Letzte Woche beendete das Parlament die zweite Session des Jahres. Was hat Bundesbern entschieden?

Die Debatten zur Selbstbestimmungs-, Zersiedelungs- und Hornkuhinitiative standen im Mittelpunkt. Alle drei Anliegen lehnt das Parlament mit klaren Mehrheiten ab. Voraussichtlich noch in diesem Jahr kommen die Initiativen an die Urne. Umstritten dürfte vor allem die Selbstbestimmungsinitiative sein, mit der die SVP nationales Recht über Völkerrecht stellen will.

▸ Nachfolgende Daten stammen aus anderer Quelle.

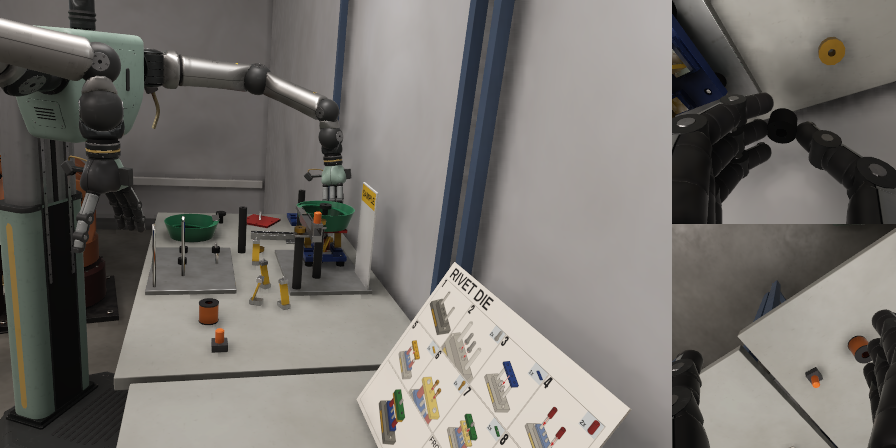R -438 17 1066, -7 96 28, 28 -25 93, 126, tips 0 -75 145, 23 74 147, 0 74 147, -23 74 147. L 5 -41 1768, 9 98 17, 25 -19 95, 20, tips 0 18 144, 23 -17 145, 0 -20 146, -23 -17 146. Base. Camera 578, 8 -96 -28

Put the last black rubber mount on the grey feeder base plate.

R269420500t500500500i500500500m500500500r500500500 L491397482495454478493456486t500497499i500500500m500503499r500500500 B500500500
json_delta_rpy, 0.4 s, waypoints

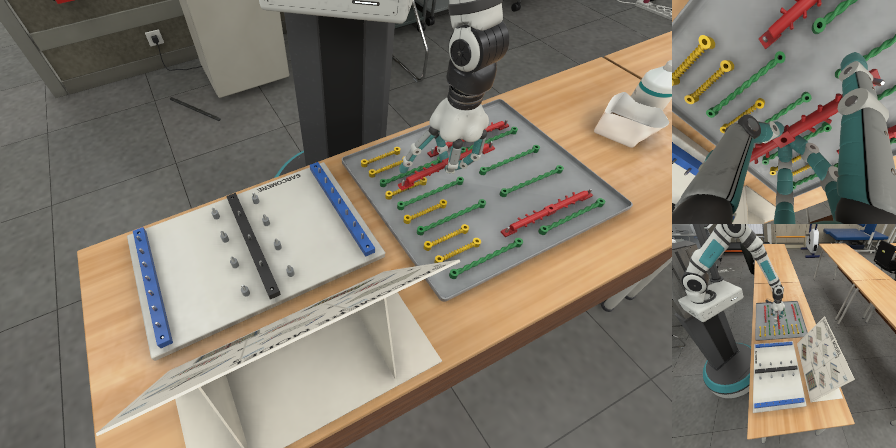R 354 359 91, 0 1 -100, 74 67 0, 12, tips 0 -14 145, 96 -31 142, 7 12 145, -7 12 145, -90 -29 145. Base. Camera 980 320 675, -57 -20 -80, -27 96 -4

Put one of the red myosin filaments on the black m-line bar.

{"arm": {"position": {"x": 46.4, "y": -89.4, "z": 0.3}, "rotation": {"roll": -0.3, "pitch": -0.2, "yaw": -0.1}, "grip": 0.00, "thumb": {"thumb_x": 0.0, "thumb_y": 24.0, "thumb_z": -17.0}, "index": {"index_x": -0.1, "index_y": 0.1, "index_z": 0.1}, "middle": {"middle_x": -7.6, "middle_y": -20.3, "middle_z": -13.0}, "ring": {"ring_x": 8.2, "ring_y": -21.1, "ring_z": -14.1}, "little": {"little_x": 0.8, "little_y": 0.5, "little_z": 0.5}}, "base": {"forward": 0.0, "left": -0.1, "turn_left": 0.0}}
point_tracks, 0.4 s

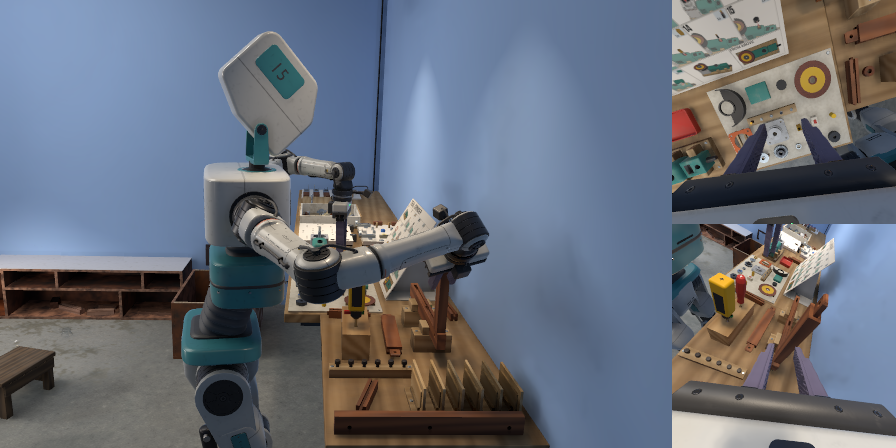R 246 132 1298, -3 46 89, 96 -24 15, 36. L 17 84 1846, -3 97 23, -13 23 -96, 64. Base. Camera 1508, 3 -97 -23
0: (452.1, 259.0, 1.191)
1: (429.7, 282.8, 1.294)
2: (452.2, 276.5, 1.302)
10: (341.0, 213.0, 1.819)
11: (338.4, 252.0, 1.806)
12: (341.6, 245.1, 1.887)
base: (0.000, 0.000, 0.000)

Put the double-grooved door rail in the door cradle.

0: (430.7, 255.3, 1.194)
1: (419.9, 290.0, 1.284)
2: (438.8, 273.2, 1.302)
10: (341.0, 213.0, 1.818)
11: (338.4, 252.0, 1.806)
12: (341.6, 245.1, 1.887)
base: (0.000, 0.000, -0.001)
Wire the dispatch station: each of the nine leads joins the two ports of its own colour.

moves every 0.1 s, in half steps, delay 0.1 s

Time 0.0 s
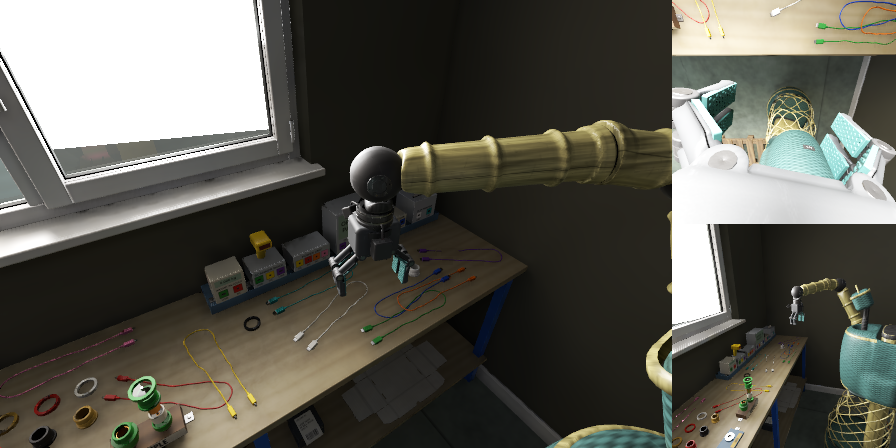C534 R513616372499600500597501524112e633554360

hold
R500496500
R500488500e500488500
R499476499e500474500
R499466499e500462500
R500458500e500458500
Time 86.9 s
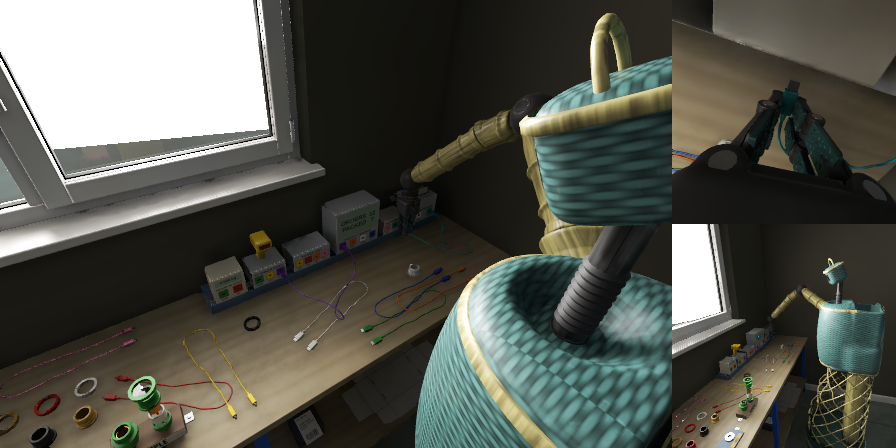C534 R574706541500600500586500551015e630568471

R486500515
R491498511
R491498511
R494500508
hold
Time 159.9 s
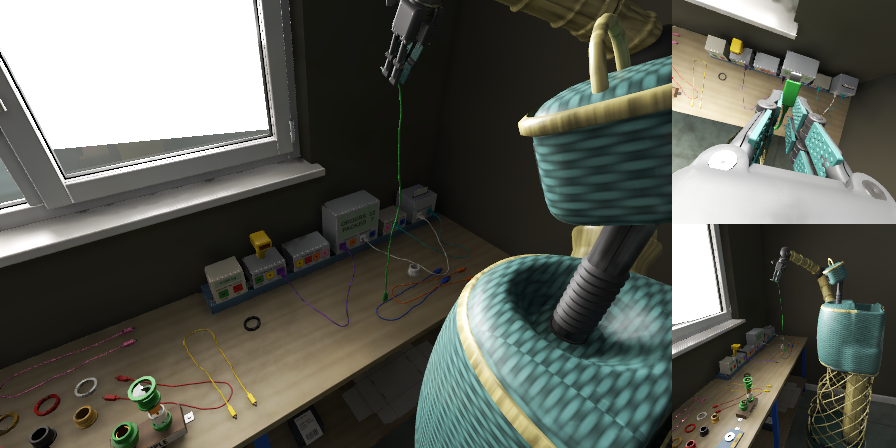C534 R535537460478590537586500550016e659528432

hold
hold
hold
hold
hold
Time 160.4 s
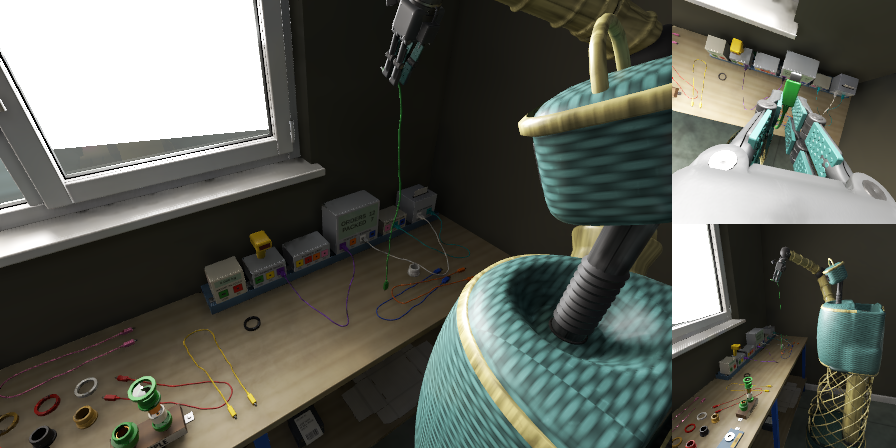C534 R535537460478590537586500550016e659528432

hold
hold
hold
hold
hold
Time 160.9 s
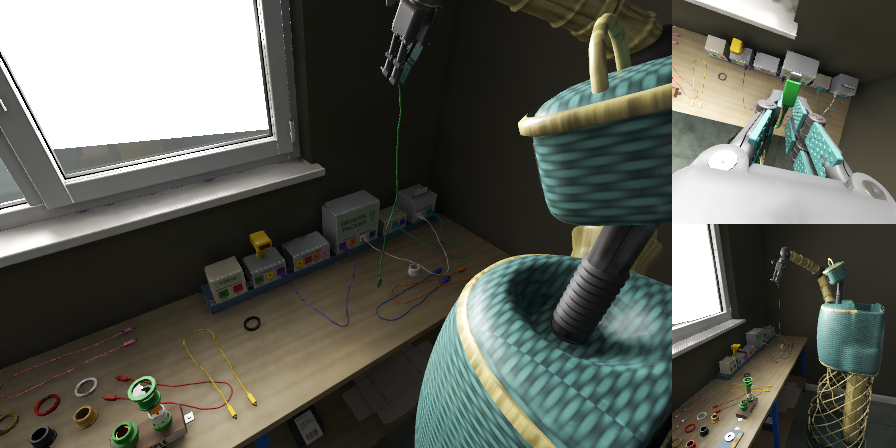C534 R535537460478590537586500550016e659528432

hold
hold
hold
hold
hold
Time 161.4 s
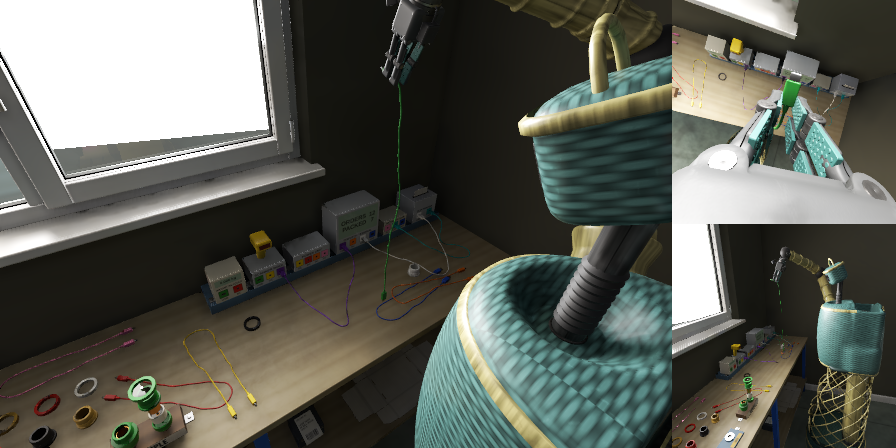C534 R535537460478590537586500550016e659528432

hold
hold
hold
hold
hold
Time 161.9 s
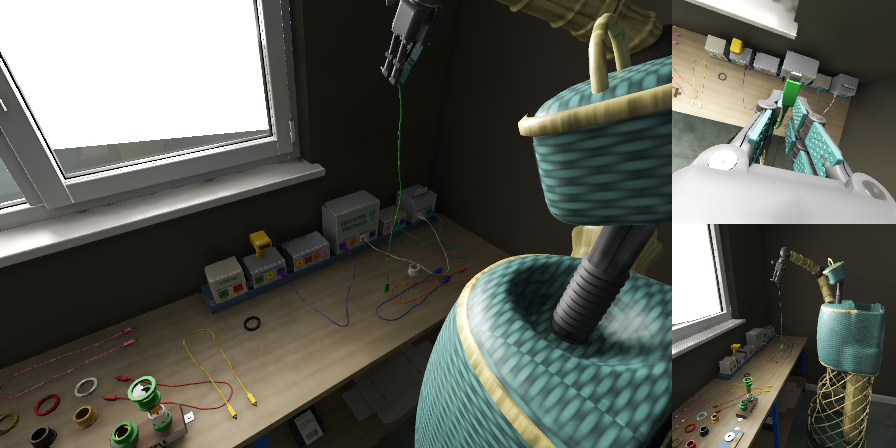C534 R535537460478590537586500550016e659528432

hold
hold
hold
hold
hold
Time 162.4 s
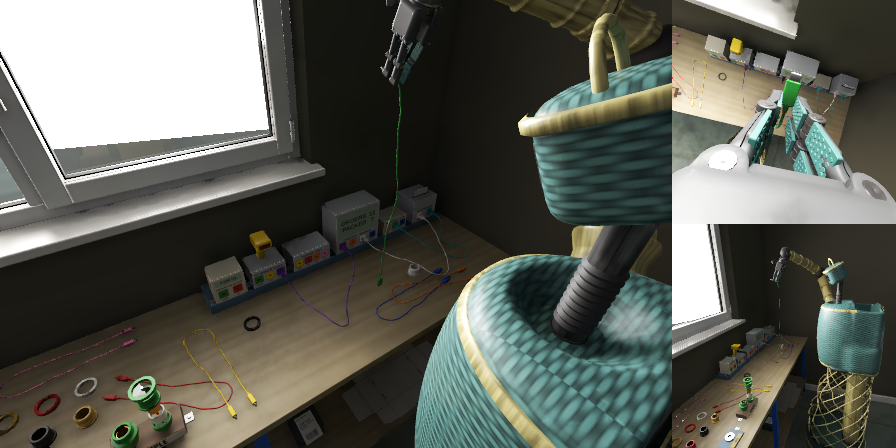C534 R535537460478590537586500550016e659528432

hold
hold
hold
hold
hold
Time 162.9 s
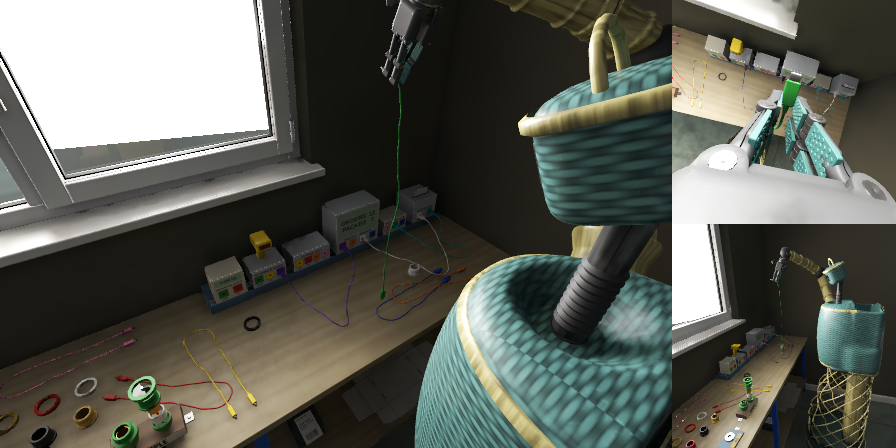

Ohne grosse Diskussion hat das Parlament das neue Gen-Gesetz verabschiedet. In der Debatte gab es nur einen umstrittenen Punkt: Eine Minderheit wollte, dass Personen, die eine Lebensversicherung abschliessen, die Resultate allfälliger Gentests an die Versicherung abgeben müssten. Dieses Anliegen scheiterte. Es gilt also weiterhin die bisherige Regelung: Versicherungen dürfen Testresultate nur bei Lebensversicherungen über 400'000 Franken und bei privaten Invaliditätsversicherungen mit einer Jahresrente über 40'000 Franken einfordern.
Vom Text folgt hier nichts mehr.